9) One time I got home late from New York City when I was doing stand-up comedy and decided instead of driving the 30 minutes it took to get home I would just sleep in my car since I had work the next morning anyway. This wasn’t so much a sleepover as much as it was a cry for help that went ignored. I also hurt my neck trying to sleep.

10) I swear I remember one time when I brought a change of clothes and a sleeping bag over to a friend’s house expecting to sleepover and they kept hinting at me to leave. I can’t remember the particular details, but I remember the feeling of rejection and being reminded that my sleep farts were not welcome in their parent’s basement.

remember-the-time
Comments
  1. Ashley Austrew says:

    #2 & 3 killed me. Sleepovers sometimes contained such awkward moments.

  2. Lily says:

    3 and 7 actually made me lol which is super rare. Crawling on the floor is so great. It makes you feel so small. I love it. I’m sure you’ll end up telling me about 8 because I’m actually pretty curious.

  3. Once again we learn valuable things about your troubled and slightly disturbing childhood…

  4. modeejae says:

    Boy sleepovers are so much different than girl sleepovers.

  5. Addie says:

    Love #3!

    How much does it cost for details behind #8?

    Boys sleepovers at my childhood home and for Bud consisted of sleeping in tents outside. Yay, me!

    • Mooselicker says:

      The price for #8 is not as much as you would think.

      Tents outside is what my family called camping. I don’t think we ever even went onto the yard. We just stayed on the back deck.

  6. I like the concept of this blog. I hadn’t previously thought to write about sleepovers growing up. They do spark interesting conversations. We use to always torment the person who fell asleep first too. If you were going to a sleepover, you slept before so you wouldn’t be that first person…I’ve been that first person. No fun. lol

    Although, I never have been asked if I needed to masturbate before bed to help me sleep. That is a damn considerate friend.

    • Mooselicker says:

      I think tormenting the person who falls asleep first is something that should always continue whether it’s a sleepover or not. The older you get the worse it might be.
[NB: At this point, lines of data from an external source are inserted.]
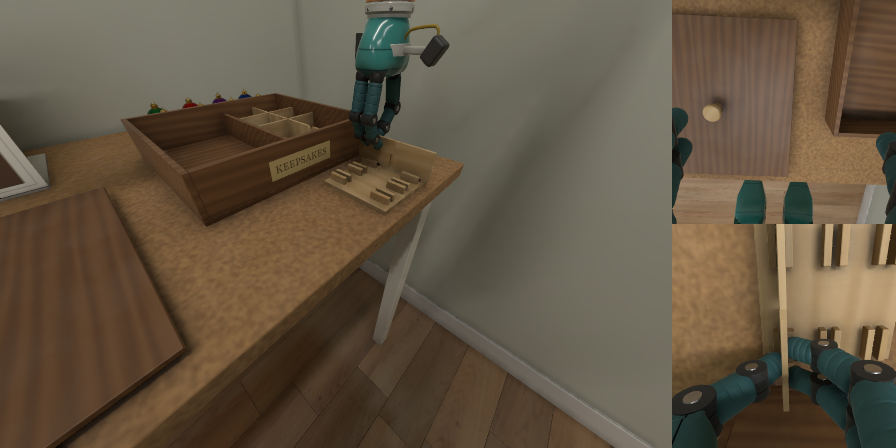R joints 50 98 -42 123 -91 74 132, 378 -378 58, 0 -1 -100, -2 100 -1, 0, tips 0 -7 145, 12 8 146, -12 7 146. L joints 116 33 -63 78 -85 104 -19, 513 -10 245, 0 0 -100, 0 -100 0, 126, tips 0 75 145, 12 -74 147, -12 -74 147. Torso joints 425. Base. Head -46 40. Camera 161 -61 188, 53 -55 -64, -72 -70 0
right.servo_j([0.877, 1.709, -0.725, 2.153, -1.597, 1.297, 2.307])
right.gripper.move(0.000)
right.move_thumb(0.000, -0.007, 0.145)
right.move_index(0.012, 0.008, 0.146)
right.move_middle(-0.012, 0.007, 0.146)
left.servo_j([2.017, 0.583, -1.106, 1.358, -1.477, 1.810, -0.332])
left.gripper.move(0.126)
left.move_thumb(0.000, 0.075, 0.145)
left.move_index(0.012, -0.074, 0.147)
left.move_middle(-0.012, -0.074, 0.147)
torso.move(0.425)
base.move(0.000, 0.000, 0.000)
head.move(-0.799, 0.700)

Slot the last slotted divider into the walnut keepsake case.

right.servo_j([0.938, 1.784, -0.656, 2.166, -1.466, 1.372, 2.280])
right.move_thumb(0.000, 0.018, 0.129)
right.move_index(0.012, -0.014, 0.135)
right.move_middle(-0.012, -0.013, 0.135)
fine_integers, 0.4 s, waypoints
      He was indeed very considerate. I probably should have at least pretended to take him up on his offer.

  7. I want to travel back in time and go to your number two. Oh gawd that would be so HAHAHA! I just laugh the hardest when there’s hardcore embarrassment, sorry.

    What happens at 8? TELLTELLTELL

    • Mooselicker says:

      Michael Barbera lucked out in life. His dad hurt his knee on the job and they got really rich.
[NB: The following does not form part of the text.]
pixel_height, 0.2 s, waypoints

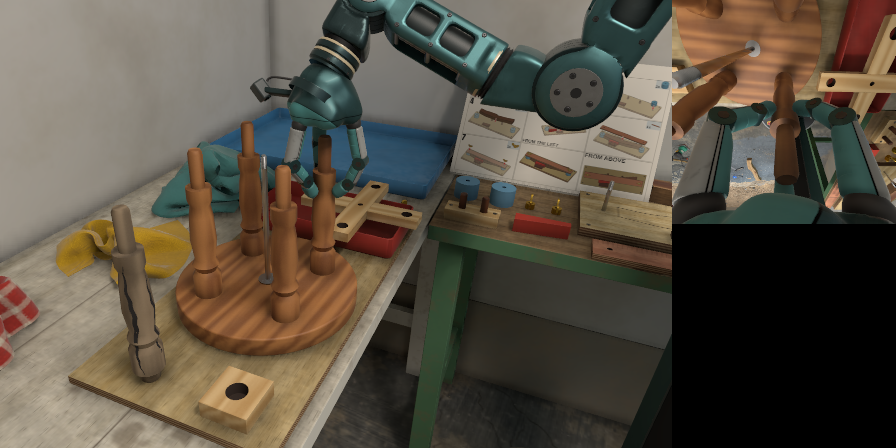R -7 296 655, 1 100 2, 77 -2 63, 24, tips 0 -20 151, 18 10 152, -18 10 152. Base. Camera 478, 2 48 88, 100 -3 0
      Think about the last time your boyfriend slept over. Basically that.

  8. The Waiting says:

    Based on #6, you really need to start an advice column. You could market your common sense to teens who are in real need of it. Also, write #8 and make it password protected. PWEEEEESE?

    • Mooselicker says:

      Sheesh am I the only one who has sleepovers with members of the opposite gender?

      #6 was probably the last time I saw that friend of mine. The strangest thing about this piece is that the stories only revolve around like 5 different people. My social circle was too small.

  9. kelloggs77 says:

    These were hilarious. I think I pretended to sleep at every sleepover I ever went to. Other awkward moments: trying not to notice your friend’s mom’s giant boobies flinging around in her nightgown when she’s making pancakes for you in the morning. And her dad coming out in his boxer shorts and asking who had dreams about New Kids on the Block.

    • Mooselicker says:

      At what age or moment do people lose their ability to feel shame? I want that. I feel shameful about everything. None of my friends ever had hot moms unfortunately. I don’t think any ever made me pancakes either. Son of a bitch I missed out.